EconCS Seminar
Lecturer:
Noam Manaker Morag (HUJI)
Title:
Truthful-in-Expectation Mechanisms for MMS Approximation
Abstract:
How can we fairly divide a set of m indivisible goods among n self-interested agents who might lie about their preferences? This fundamental problem sits at the intersection of mechanism design and fair division. While compelling fairness benchmarks like the Maximin Share (MMS) are approximately achievable algorithmically, severe impossibility results arise in the strategic setting. In particular, in a prior work with Moshe Babaioff (EC2025), we showed that the best MMS approximation achievable by deterministic mechanisms that are truthful, non-bossy, and neutral is a mere O(1/m). This low bound is matched by a trivial mechanism: letting every agent but the last pick exactly one good, and giving all remaining goods to the last agent.

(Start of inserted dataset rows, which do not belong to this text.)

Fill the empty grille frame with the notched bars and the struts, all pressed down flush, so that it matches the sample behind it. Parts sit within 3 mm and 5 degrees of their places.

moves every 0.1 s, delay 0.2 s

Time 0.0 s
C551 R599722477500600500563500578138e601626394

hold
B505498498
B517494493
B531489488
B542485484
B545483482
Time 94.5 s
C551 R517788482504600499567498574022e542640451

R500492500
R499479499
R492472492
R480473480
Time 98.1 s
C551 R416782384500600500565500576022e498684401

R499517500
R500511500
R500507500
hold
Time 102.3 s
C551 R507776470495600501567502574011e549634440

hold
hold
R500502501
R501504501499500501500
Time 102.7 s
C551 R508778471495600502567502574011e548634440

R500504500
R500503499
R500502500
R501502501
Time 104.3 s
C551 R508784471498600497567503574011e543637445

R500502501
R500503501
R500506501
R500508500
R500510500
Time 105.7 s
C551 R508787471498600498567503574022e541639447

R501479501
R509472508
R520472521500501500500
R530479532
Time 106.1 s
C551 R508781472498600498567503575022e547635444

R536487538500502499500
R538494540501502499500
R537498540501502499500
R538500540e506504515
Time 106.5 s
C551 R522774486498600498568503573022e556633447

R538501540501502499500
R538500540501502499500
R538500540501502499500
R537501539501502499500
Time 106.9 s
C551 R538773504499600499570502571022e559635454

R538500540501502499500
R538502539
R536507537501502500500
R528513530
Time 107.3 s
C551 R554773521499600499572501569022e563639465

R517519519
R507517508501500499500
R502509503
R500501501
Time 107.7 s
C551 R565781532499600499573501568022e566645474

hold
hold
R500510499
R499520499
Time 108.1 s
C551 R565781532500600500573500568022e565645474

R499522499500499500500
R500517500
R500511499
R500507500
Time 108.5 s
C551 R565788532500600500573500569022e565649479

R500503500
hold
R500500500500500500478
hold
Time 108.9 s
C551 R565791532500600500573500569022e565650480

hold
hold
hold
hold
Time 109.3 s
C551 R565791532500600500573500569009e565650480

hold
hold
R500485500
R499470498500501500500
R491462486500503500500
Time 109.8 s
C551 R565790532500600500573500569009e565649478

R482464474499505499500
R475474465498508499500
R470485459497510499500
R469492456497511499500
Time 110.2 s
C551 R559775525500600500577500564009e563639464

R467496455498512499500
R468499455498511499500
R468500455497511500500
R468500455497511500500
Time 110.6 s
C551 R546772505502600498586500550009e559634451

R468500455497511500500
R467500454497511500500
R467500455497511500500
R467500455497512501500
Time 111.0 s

In this talk, we focus on the approach of using randomized mechanisms, which rely on random "coin-tosses" when deciding on the allocation. We seek to design mechanisms that are truthful-in-expectation (TIE) and, additionally, obtain strong fairness guarantees in every realized outcome. Previously, the best-known TIE mechanism guaranteed only a 1/n fraction of the MMS. In our research, we introduce new randomized mechanisms that exponentially improve this ex-post fairness guarantee:
First, a purely ordinal TIE mechanism that achieves 1/log(n)-MMS ex-post, which is nearly optimal for any ordinal mechanism. Second, an approximately TIE mechanism that improves this guarantee to 1/loglog(n)-MMS. Finally, for the two-agent case, a TIE mechanism that achieves 2/3-MMS ex-post. Crucially, all of these mechanisms run in polynomial time and guarantee proportionality ex-ante. Thus we provides strategic "Best-of-Both-Worlds" results: agents are guaranteed fairness in expectation before the coin is flipped, and a strong approximation of their MMS share after the goods are distributed.
Joint work with Uriel Feige and Moshe Babaioff.
Link to arxiv: https://arxiv.org/abs/2604.27211
Location:
Room 130, Feldman Building, Edmond J. Safra Campus.